$24
Introduction
In this sprint you will develop a program that can sort a list of words from a text file. The words must be sorted according to the following conditions:
1. Primary Sort Condition - Sort by length of word (number of characters)
2. Secondary Sort Condition - Sort alphabetically. Since this is a secondary sort condition, it will be applied to words that are all of the same length. So, all 2 letter words would be sorted alphabetically, all 3 letter words would be sorted alphabetically, and so on.
Implementation Details
• The input to your program will be one file. The first line of the file will be the number of words in the file. The second line of the file will be the number of words which you need to extract from the sorted list of words. For example, if the first line were 10 and the second line were 2, you would need to find the smallest 2 items from the 10 in the list. (It's possible that sorting the entire list just to find the top few is very inefficient!)
• The output of your program will be one file.
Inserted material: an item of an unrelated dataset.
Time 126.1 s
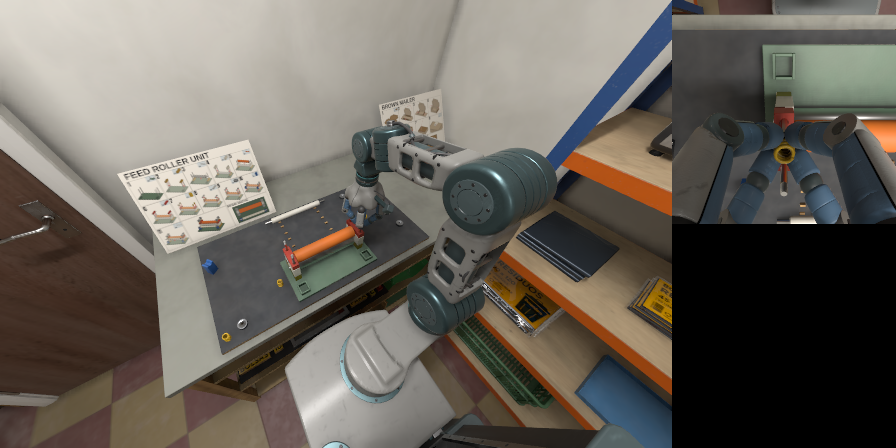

The file will consist of a sorted list of words from the input file, delimited with a linebreak.
• The input will contain ASCII-encoded sequences of printable characters (likely, they will be words). Punctuation may be present, but you do not need to parse it out. Just assume that it is part of the word (example: cat!! would be length 5 and it would be different from cat* and Cat).
• You’ll perform case-sensitive sorting. cat is different from CaT.
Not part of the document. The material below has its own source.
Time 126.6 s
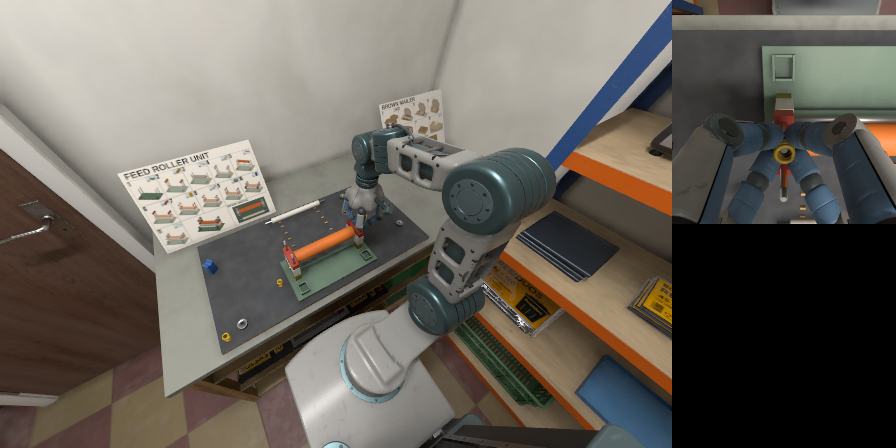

• The dataset may contain duplicate words. Duplicates shall not be removed.
• There is a reduced list of headers that you may include in your project. You may only use the following headers from the STL:
◦ iostream
◦ fstream
◦ cstring
You may use any of the classes you have built so far.
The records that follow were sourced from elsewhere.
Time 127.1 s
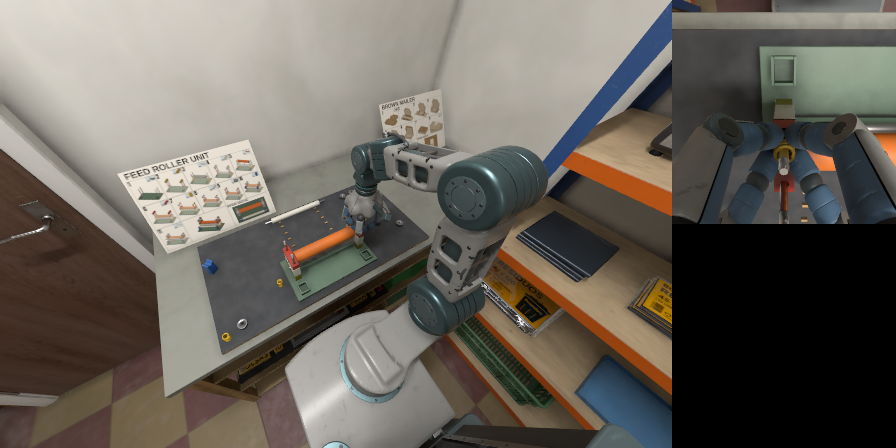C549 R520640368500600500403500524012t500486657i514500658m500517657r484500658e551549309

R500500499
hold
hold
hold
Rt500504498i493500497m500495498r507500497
The spirit behind these stipulations is to prevent the use of any standard library functionality that already implements sorting. We want everyone to go through the process of researching, testing, and iterating on their own implementations.
You may work independently OR in teams of no more than two students. NO EXCEPTIONS, so PLEASE DON'T ASK
Writing the Sorter
Your sorting program must accept two command line arguments, one with the name of the input file of words, and the other with the name of the output file of sorted words:
./sorter <InputFile> <OutputFile>
How you design your sorting program is up to you! Your only goal is to make it work as fast as possible!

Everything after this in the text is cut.